Erst vor einer Woche aus Japan und Korea zurück, sieht er in der Infrastruktur der Oberlausitz ein großes Hemmnis. Nach Dresden käme man ohne Auto kaum, und die Bahnverbindung nach Berlin sei ebenfalls verbesserungswürdig. Immerhin habe man seit dem Frühjahr 2025 wenigstens schnelles Internet. Das Glasfaserkabel lag gegenüber schon lange an. Dennoch sei es ein harter Kampf gewesen. Verständnis hat Blauth als Chef einer Firma, die mit Kunden in aller Welt kommuniziert, dafür ganz und gar nicht. Denn seine Leute hätten auch sehr gut im Support zu tun. Dafür sei die Digitalisierung eine Voraussetzung.

Von der Automobilkrise bislang sogar profitiert

Die Krise der Automobilindustrie bekommt ATD zu spüren. Derzeit kann das Unternehmen in Weißwasser davon aber sogar profitieren. „Wenn die Autobauer sparen müssen, suchen sie nach Alternativen“, weiß David Blauth. Als kleine Firma könne man zum Teil günstiger agieren als der große Mitbewerber. „Wir sind konkurrenzfähig“, betont der ATD-Chef und fügt hinzu, dass man sich in der Bezahlung der Mitarbeiter am Tarifvertrag der Automobilindustrie in Baden-Württemberg orientiere. „Die Krise ist erstmal gut für uns, solange die Hersteller bloß Kosten sparen. Aber wenn einige in Deutschland schließen würden, hätte das auch Auswirkungen auf uns“, sagte er.

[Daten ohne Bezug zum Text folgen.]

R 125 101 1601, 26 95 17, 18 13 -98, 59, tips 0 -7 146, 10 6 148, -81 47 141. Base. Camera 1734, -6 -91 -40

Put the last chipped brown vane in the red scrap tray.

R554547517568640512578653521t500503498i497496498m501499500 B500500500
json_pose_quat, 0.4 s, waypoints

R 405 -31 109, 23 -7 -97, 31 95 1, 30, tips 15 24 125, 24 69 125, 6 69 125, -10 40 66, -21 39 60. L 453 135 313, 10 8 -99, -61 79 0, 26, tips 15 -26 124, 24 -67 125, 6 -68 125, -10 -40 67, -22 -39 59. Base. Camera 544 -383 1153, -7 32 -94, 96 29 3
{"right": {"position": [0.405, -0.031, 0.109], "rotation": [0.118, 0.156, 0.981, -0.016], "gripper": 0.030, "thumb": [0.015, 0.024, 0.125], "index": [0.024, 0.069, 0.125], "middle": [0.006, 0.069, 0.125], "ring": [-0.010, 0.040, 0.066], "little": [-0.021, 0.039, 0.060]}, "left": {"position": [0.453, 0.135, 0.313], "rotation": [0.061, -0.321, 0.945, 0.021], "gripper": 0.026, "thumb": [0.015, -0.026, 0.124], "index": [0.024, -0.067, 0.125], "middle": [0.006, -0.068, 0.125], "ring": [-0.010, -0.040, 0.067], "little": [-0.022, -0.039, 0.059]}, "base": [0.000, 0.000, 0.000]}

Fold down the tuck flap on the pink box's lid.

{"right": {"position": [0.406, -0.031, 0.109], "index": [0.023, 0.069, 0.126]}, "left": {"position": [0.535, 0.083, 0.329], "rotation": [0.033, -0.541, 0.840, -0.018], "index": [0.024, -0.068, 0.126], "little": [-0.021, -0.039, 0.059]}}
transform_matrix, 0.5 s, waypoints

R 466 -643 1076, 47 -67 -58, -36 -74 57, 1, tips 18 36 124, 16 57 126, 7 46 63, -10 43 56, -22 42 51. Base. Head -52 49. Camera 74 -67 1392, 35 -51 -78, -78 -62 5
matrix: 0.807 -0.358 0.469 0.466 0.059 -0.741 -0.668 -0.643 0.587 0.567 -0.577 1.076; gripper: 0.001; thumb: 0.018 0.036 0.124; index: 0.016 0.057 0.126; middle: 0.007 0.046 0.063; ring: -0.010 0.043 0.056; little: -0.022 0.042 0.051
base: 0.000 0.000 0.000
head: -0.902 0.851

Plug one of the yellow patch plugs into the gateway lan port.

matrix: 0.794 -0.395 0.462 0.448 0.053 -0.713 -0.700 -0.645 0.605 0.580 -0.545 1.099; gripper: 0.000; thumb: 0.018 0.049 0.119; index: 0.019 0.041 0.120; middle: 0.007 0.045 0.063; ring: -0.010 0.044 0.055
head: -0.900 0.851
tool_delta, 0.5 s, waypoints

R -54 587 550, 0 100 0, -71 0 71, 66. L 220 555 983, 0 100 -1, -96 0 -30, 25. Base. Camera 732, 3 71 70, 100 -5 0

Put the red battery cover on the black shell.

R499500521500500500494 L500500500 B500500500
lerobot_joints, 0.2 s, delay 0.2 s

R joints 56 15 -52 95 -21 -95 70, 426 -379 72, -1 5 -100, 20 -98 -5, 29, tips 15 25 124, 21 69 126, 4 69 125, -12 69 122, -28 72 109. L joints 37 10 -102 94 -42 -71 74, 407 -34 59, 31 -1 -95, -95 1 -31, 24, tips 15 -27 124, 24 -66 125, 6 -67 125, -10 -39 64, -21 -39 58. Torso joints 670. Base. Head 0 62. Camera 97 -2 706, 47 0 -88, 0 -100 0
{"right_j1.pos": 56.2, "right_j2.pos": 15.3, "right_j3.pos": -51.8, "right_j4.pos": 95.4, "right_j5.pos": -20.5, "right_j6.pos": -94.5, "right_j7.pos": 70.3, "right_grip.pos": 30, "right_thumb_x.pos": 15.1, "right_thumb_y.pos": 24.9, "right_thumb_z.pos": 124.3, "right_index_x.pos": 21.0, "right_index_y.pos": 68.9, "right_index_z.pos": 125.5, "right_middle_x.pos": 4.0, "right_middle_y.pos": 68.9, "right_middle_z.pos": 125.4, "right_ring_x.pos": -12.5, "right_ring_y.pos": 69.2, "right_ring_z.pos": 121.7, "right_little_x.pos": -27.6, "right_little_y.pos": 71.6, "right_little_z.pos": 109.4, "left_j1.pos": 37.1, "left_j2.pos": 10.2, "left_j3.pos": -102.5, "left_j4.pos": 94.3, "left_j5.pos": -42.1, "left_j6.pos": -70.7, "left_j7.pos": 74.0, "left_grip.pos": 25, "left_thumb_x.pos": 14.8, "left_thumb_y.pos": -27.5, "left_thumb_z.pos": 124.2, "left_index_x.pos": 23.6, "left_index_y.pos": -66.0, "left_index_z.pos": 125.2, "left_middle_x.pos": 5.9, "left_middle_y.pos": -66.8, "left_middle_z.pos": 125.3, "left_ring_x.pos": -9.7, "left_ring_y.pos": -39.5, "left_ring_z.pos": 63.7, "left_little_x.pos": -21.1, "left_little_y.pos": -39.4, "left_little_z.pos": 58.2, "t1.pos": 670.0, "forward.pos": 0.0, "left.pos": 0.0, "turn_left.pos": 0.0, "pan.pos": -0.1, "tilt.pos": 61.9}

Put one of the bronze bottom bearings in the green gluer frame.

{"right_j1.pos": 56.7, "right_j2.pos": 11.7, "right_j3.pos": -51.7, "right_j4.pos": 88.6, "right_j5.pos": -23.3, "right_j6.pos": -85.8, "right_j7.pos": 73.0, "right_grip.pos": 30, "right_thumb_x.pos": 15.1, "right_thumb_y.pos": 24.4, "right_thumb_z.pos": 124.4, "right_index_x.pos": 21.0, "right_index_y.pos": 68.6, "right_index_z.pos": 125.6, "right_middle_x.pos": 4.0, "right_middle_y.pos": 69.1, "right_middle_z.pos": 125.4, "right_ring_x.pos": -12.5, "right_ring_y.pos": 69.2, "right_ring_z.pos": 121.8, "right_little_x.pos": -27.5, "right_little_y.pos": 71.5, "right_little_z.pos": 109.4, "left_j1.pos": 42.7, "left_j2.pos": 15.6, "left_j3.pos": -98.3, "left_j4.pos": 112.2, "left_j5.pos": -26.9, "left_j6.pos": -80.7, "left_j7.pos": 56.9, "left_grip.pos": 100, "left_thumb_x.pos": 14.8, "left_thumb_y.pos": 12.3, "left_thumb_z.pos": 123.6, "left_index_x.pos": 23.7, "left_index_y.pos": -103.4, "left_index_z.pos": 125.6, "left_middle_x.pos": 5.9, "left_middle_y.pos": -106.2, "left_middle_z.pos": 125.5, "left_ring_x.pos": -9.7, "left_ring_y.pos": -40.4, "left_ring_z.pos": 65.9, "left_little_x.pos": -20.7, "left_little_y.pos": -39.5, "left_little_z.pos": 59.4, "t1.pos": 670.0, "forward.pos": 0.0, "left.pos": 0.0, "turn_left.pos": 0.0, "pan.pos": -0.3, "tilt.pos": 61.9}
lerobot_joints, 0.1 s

Das Domizil im einstigen Forsthaus sei mehreren Zufällen zu verdanken. „Der Freistaat wollte das Objekt verkaufen. Wir hatten nach einem Großauftrag das erste Mal richtig Geld auf dem Konto, und es wollte kein anderer haben“, meinte er.

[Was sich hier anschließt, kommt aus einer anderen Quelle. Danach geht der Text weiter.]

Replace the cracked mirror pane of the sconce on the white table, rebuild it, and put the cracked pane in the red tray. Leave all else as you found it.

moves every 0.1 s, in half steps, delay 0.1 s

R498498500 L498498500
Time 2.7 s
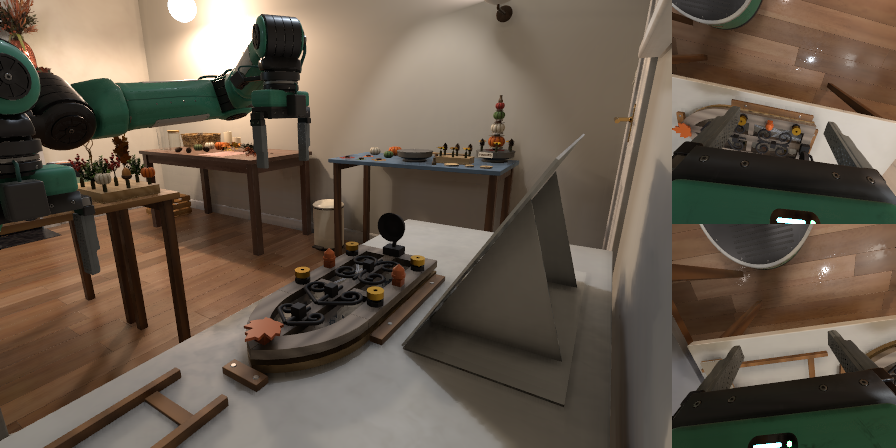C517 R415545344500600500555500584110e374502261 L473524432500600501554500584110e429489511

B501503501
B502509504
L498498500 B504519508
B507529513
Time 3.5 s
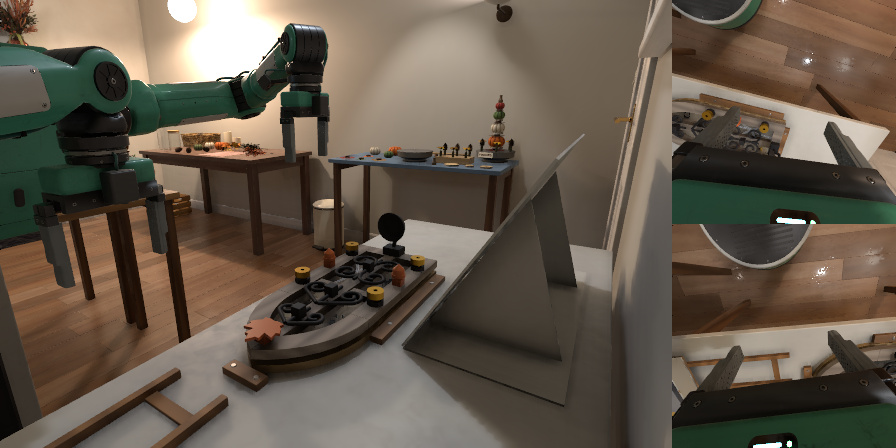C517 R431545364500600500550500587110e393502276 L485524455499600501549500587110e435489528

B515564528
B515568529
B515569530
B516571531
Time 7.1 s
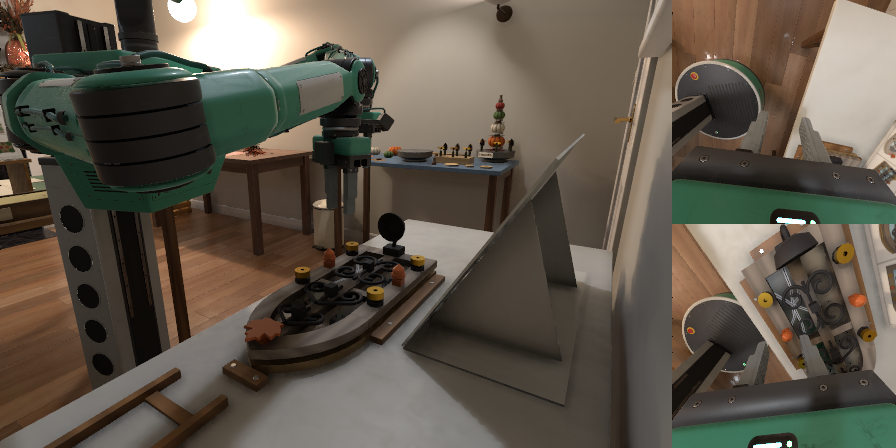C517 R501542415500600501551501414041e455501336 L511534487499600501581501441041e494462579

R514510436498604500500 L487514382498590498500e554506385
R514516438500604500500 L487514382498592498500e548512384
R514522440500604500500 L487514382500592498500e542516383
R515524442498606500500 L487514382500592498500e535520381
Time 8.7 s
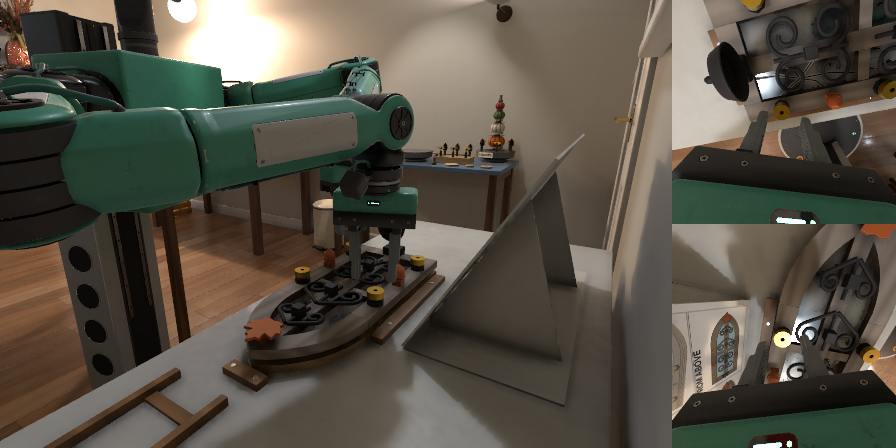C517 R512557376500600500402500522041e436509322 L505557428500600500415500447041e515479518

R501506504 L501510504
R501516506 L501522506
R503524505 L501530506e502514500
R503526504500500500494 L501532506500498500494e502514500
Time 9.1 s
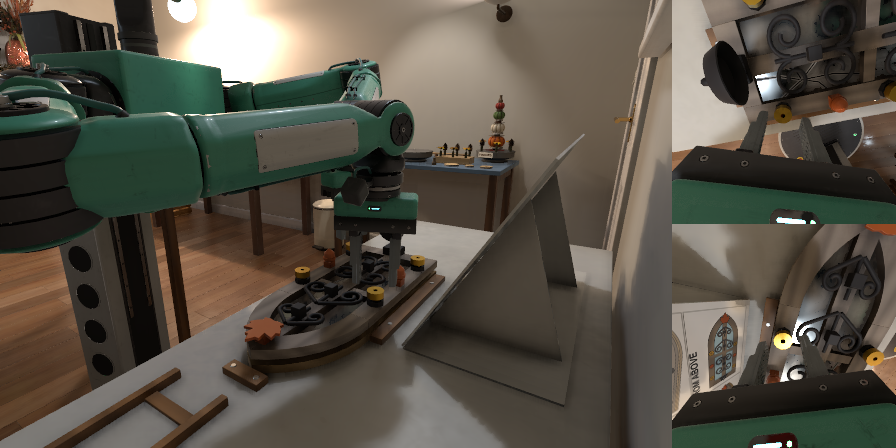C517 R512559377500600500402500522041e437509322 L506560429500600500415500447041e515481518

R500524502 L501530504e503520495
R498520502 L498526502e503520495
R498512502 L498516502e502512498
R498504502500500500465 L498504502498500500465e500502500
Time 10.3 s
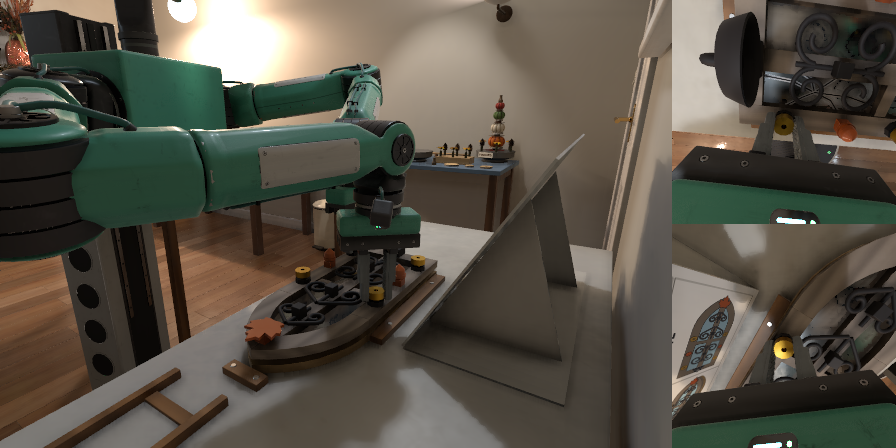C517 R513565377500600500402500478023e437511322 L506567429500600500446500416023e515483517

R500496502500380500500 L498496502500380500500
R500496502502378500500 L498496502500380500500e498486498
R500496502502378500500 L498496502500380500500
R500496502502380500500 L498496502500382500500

An den Landtagsabgeordneten appellierte der Unternehmer, dass dringend etwas zur Verbesserung der Infrastruktur in der Oberlausitz getan werden müsse. Das sieht auch Sachsens SPD-Chef Henning Homann so. Der war beeindruckt von den Leistungen der ATD-Models GmbH. „Wir brauchen schnelle Verbindungen und die Anbindung des ländlichen Raums an große Zentren, damit Schätze wie die Firma hier sich weiter entwickeln können“, sagte er.